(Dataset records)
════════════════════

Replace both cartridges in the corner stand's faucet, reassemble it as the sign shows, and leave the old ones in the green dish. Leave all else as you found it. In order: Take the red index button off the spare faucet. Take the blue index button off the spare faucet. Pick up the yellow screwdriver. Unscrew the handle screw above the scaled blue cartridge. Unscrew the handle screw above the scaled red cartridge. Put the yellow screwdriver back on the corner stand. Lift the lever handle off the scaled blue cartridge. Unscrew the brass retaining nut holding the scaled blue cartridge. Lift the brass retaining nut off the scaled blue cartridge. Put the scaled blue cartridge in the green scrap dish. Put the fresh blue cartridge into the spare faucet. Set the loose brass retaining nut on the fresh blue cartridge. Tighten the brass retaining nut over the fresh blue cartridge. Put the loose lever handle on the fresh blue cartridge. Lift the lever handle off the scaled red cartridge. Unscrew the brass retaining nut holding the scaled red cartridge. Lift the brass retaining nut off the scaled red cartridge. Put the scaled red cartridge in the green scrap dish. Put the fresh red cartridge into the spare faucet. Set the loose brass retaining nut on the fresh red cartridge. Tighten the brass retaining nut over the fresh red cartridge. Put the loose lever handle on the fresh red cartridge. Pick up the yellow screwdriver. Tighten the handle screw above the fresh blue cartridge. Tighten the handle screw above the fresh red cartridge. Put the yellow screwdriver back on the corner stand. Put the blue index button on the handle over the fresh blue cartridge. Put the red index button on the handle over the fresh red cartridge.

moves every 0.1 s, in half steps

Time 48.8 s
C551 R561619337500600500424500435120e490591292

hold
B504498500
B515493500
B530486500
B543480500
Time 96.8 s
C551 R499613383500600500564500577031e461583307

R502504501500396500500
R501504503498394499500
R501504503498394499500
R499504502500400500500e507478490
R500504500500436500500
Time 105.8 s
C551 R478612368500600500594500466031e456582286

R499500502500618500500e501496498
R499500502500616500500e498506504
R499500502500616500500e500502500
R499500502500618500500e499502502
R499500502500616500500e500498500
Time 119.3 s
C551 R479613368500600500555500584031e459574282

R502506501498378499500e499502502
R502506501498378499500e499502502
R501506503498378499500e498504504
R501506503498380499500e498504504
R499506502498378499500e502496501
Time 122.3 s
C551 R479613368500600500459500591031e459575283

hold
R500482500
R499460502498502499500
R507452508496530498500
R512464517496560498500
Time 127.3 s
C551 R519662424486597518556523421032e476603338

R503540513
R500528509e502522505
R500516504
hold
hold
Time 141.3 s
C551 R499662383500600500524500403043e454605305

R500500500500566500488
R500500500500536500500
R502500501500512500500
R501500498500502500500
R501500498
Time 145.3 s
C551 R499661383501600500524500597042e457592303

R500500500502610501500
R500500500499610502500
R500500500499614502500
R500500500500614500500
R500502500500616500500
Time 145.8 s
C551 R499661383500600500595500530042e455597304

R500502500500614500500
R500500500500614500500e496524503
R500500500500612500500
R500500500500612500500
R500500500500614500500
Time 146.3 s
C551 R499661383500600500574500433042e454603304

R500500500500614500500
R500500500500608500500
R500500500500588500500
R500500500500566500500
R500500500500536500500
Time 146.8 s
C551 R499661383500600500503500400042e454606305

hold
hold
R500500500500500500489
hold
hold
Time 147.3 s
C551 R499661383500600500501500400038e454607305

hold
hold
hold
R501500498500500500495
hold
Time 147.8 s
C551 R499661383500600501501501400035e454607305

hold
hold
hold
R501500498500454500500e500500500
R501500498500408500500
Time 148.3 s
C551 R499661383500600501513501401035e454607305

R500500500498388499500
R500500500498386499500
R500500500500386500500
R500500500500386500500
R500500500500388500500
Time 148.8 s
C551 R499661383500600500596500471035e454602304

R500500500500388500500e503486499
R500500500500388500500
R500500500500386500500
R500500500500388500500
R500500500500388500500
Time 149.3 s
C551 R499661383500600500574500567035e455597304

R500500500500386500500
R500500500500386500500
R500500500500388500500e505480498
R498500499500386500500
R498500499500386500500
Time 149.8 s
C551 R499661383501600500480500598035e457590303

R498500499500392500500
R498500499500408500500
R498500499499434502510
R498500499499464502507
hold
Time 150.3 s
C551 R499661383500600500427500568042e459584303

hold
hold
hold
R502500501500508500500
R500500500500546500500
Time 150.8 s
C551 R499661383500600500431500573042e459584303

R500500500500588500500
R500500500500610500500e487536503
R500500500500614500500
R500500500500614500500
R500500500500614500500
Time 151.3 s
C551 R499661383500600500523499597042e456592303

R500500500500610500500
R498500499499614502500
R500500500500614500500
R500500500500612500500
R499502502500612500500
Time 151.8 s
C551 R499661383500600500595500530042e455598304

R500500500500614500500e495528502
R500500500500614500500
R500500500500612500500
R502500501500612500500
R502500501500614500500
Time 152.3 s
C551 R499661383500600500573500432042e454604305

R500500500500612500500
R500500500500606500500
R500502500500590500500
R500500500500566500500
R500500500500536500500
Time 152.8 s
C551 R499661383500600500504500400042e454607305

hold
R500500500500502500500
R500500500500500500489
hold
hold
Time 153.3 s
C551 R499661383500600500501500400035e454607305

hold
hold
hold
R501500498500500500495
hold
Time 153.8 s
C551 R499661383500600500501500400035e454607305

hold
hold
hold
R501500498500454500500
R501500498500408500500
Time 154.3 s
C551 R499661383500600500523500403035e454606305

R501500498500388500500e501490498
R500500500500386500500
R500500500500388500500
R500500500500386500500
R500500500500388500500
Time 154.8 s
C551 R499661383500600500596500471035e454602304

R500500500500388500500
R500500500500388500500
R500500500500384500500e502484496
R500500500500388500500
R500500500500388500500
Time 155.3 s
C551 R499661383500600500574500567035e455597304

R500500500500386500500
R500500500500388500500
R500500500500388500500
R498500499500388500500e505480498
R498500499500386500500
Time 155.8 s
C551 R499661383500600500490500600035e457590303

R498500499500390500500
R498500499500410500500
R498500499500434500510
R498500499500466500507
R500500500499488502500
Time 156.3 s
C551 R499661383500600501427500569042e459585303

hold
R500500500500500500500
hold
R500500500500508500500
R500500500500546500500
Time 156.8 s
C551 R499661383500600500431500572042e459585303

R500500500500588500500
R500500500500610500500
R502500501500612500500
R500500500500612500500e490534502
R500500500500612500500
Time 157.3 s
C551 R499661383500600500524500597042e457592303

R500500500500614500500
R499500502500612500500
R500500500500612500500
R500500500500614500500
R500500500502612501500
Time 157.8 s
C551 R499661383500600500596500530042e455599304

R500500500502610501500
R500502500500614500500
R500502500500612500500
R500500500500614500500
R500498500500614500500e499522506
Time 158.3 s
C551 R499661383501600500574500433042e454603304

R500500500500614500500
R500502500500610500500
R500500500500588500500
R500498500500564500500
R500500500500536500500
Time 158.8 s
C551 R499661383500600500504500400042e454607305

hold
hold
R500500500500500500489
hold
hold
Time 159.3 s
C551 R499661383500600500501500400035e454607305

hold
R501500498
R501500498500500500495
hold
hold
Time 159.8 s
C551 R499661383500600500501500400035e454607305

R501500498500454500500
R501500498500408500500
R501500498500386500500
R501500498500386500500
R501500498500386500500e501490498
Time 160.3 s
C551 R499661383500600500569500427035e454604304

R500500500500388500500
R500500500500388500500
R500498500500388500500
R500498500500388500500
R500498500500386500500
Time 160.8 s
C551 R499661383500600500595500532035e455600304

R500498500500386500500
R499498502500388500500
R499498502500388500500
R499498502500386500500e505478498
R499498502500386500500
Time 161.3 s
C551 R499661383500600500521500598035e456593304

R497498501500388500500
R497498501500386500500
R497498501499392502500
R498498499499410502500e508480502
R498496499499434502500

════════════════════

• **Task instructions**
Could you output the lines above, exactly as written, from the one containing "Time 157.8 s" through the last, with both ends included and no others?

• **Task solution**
Time 157.8 s
C551 R499661383500600500596500530042e455599304

R500500500502610501500
R500502500500614500500
R500502500500612500500
R500500500500614500500
R500498500500614500500e499522506
Time 158.3 s
C551 R499661383501600500574500433042e454603304

R500500500500614500500
R500502500500610500500
R500500500500588500500
R500498500500564500500
R500500500500536500500
Time 158.8 s
C551 R499661383500600500504500400042e454607305

hold
hold
R500500500500500500489
hold
hold
Time 159.3 s
C551 R499661383500600500501500400035e454607305

hold
R501500498
R501500498500500500495
hold
hold
Time 159.8 s
C551 R499661383500600500501500400035e454607305

R501500498500454500500
R501500498500408500500
R501500498500386500500
R501500498500386500500
R501500498500386500500e501490498
Time 160.3 s
C551 R499661383500600500569500427035e454604304

R500500500500388500500
R500500500500388500500
R500498500500388500500
R500498500500388500500
R500498500500386500500
Time 160.8 s
C551 R499661383500600500595500532035e455600304

R500498500500386500500
R499498502500388500500
R499498502500388500500
R499498502500386500500e505478498
R499498502500386500500
Time 161.3 s
C551 R499661383500600500521500598035e456593304

R497498501500388500500
R497498501500386500500
R497498501499392502500
R498498499499410502500e508480502
R498496499499434502500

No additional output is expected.